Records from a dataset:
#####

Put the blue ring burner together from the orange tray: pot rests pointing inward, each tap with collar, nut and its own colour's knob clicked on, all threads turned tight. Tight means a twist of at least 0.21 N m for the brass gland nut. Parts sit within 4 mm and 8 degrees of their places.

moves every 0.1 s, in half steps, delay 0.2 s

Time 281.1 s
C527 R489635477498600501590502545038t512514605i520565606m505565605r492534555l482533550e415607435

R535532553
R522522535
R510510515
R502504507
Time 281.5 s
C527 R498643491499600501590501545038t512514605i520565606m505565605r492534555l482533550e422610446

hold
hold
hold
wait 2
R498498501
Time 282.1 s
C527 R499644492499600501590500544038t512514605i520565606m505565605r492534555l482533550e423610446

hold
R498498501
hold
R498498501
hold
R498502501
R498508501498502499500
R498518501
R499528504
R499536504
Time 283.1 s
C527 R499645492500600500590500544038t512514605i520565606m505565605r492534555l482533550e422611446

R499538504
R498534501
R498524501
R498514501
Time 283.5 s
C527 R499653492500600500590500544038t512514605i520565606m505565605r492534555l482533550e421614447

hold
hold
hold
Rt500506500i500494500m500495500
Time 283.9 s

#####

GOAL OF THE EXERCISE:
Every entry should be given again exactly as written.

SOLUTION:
Put the blue ring burner together from the orange tray: pot rests pointing inward, each tap with collar, nut and its own colour's knob clicked on, all threads turned tight. Tight means a twist of at least 0.21 N m for the brass gland nut. Parts sit within 4 mm and 8 degrees of their places.

moves every 0.1 s, in half steps, delay 0.2 s

Time 281.1 s
C527 R489635477498600501590502545038t512514605i520565606m505565605r492534555l482533550e415607435

R535532553
R522522535
R510510515
R502504507
Time 281.5 s
C527 R498643491499600501590501545038t512514605i520565606m505565605r492534555l482533550e422610446

hold
hold
hold
wait 2
R498498501
Time 282.1 s
C527 R499644492499600501590500544038t512514605i520565606m505565605r492534555l482533550e423610446

hold
R498498501
hold
R498498501
hold
R498502501
R498508501498502499500
R498518501
R499528504
R499536504
Time 283.1 s
C527 R499645492500600500590500544038t512514605i520565606m505565605r492534555l482533550e422611446

R499538504
R498534501
R498524501
R498514501
Time 283.5 s
C527 R499653492500600500590500544038t512514605i520565606m505565605r492534555l482533550e421614447

hold
hold
hold
Rt500506500i500494500m500495500
Time 283.9 s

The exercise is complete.